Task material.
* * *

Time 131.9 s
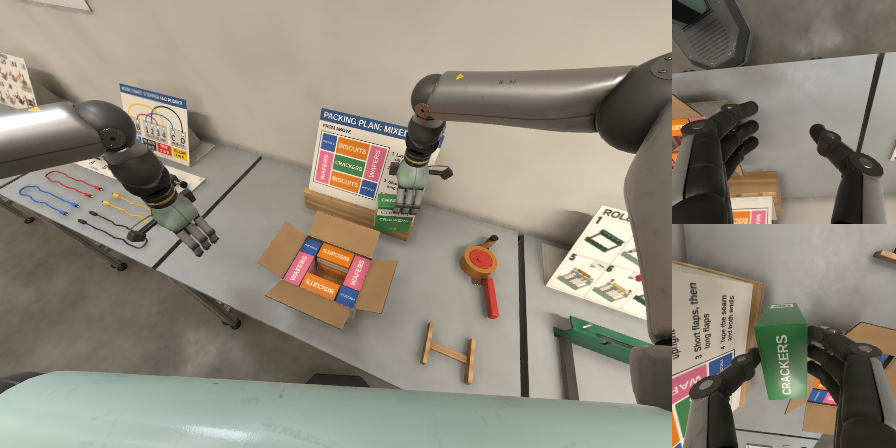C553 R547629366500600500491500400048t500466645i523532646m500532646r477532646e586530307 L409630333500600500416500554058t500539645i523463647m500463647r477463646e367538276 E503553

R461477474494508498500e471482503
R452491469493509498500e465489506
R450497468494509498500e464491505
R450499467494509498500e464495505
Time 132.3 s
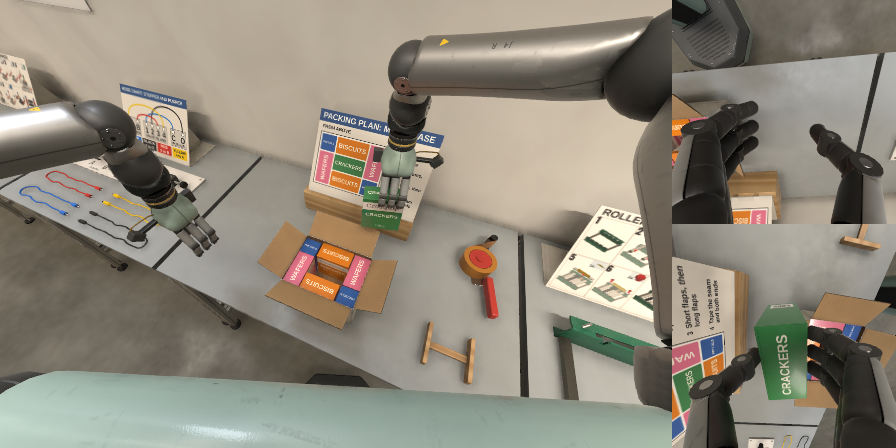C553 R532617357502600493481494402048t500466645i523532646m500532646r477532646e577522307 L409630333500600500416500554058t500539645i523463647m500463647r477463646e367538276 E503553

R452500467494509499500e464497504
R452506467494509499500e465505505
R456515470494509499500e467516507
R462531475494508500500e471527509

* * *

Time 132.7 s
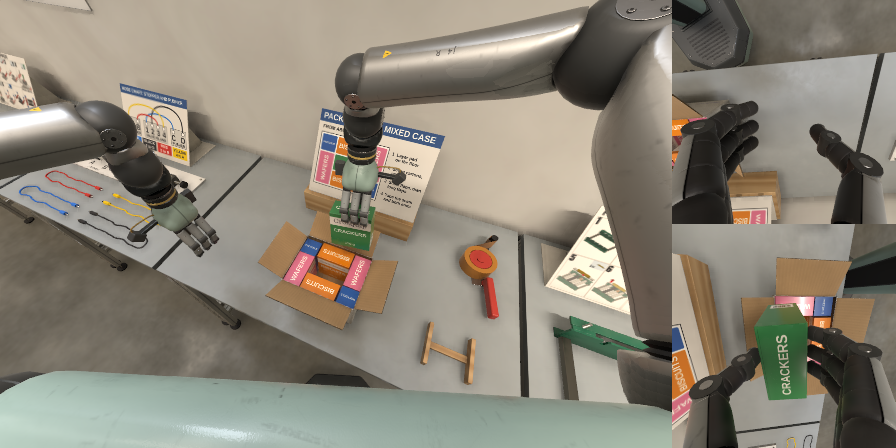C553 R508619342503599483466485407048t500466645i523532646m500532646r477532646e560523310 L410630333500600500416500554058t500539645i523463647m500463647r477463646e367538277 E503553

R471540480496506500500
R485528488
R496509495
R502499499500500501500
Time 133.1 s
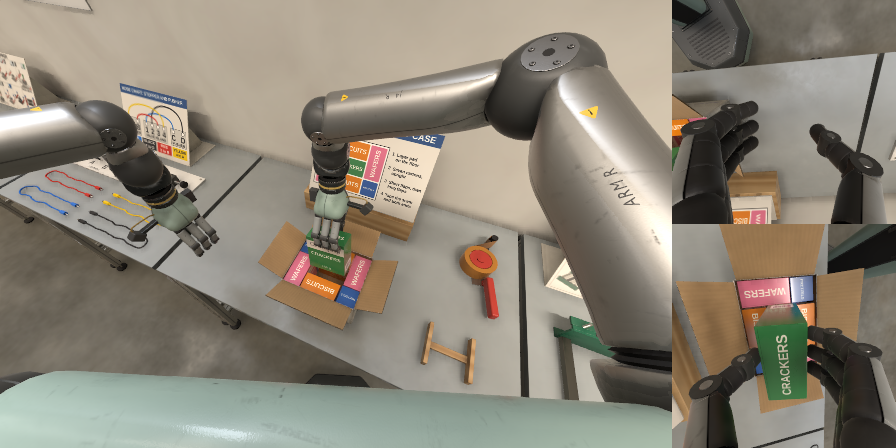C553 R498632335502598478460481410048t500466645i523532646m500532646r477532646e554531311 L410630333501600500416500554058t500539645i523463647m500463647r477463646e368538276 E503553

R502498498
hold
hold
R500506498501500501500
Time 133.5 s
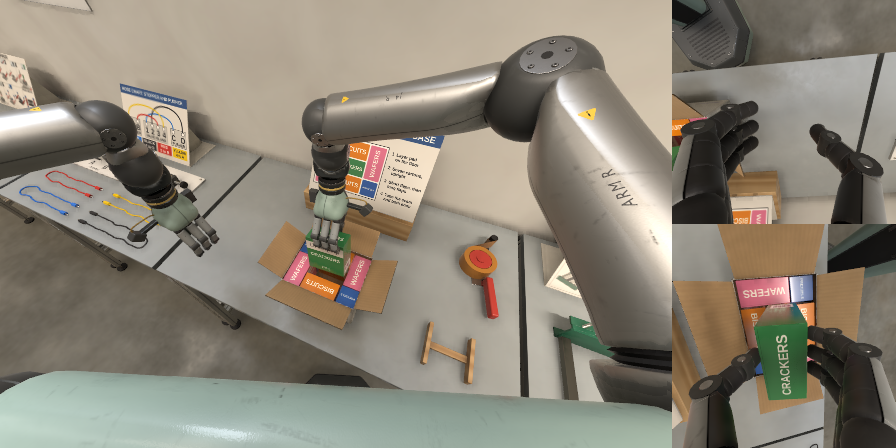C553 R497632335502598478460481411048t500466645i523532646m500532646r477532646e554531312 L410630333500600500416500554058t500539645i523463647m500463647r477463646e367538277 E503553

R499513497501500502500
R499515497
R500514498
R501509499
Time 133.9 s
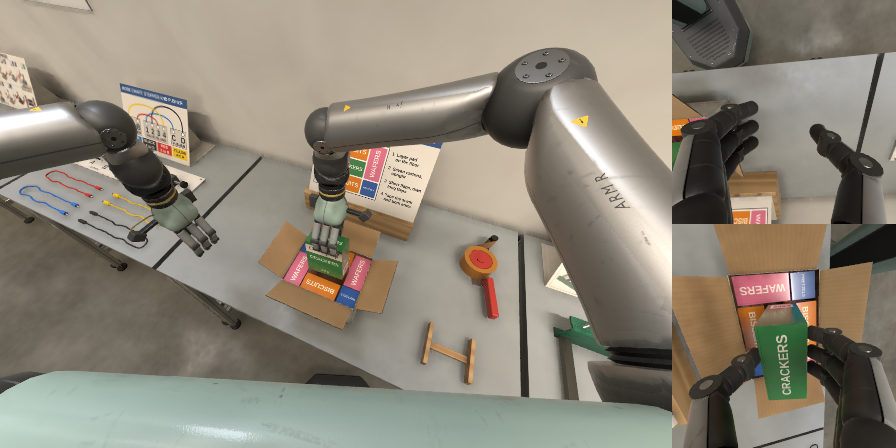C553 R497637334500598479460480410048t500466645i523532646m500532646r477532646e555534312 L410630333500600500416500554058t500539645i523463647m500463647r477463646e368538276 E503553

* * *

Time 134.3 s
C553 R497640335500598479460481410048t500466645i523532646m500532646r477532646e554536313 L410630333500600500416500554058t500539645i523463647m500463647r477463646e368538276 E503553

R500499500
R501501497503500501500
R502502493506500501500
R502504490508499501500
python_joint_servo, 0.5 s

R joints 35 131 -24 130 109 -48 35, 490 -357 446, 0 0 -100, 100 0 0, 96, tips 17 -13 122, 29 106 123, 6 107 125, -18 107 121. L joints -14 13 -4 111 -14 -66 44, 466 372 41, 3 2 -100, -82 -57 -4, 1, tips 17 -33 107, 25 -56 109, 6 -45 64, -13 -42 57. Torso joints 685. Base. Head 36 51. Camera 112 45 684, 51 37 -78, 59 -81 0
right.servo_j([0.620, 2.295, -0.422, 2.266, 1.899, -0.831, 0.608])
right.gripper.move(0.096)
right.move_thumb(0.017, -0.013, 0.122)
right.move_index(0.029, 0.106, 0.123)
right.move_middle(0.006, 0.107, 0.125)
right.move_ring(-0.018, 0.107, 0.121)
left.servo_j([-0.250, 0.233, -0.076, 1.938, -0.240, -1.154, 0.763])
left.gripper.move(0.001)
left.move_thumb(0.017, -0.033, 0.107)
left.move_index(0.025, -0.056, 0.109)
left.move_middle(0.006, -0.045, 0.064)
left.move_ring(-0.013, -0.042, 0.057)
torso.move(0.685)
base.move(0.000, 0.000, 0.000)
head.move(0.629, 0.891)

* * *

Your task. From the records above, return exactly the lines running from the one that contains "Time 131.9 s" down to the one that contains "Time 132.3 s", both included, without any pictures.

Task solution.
Time 131.9 s
C553 R547629366500600500491500400048t500466645i523532646m500532646r477532646e586530307 L409630333500600500416500554058t500539645i523463647m500463647r477463646e367538276 E503553

R461477474494508498500e471482503
R452491469493509498500e465489506
R450497468494509498500e464491505
R450499467494509498500e464495505
Time 132.3 s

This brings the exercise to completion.